How are memory and programmable solutions delivering new classes of products for the data center and the IoT ?

IoT is said to be bringing online billions of new smart and connected devices that are generating a tremendous amount of data. This data must be processed, analyzed and acted upon in real time within the cloud and data centers.

FPGAs, like Stratix 10, are built to support this demand by delivering high-performance, multi-function acceleration to the data center. Microsoft and their use of FPGAs to power Azure and to accelerate Bing are great examples of this acceleration today.

Broadcom did announce 5G a couple of years ago. Is Intel’s 5G any different?

According to Intel, FPGAs will be a key enabler in driving 5G deployments. “As we are in the early stages of 5G where standards are being finalized, the flexibility of FPGAs are invaluable to developers of wireless infrastructure, as the FPGA can be re-programmed as standards are adopted and finalized,” he added.

What is Intel doing in memory and programmable solutions that will make it different?

5G represents a significant shift for the industry, and requires an unprecedented integration of wireless connectivity, computing intelligence, and distributed cloud resources. It will fundamentally transform our lives, bringing us a society that is smarter and more connected.

To realize this potential for the IoT and enable richer experiences throughout daily life, wireless networks must transform to become more powerful, agile and intelligent. Intel is transforming the wireless networks and infrastructure to lay the path to 5G. FPGAs like Stratix 10 and memory are key enabling technologies for Intel.

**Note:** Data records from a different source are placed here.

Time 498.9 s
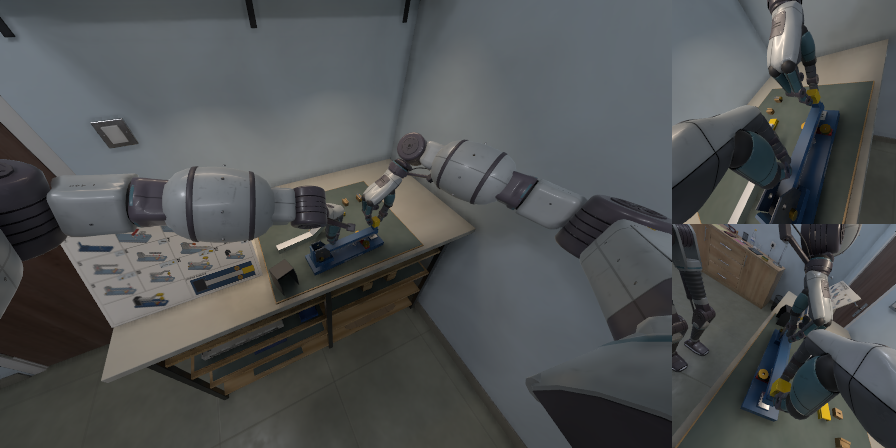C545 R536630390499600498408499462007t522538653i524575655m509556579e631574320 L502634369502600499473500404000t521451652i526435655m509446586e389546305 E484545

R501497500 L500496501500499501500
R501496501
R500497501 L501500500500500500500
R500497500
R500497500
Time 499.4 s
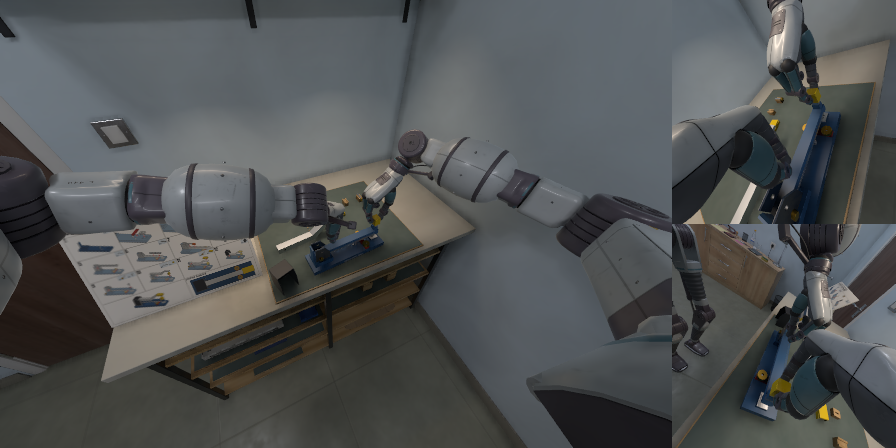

If you look at some of Stratix 10’s capabilities vs. the prior generation, which companies like Microsoft are using to power its data centers, you get a clear picture of how developers of high-end networking gear, communications infrastructure and data centers will benefit from these high-performance, multi-function accelerators.
* 2X higher performance.
* 5X higher capacity.
* 8X higher TFLOPS.
* Integrated of high-bandwidth memory (HBM2).
* Integrated ARM A53 quad core processor.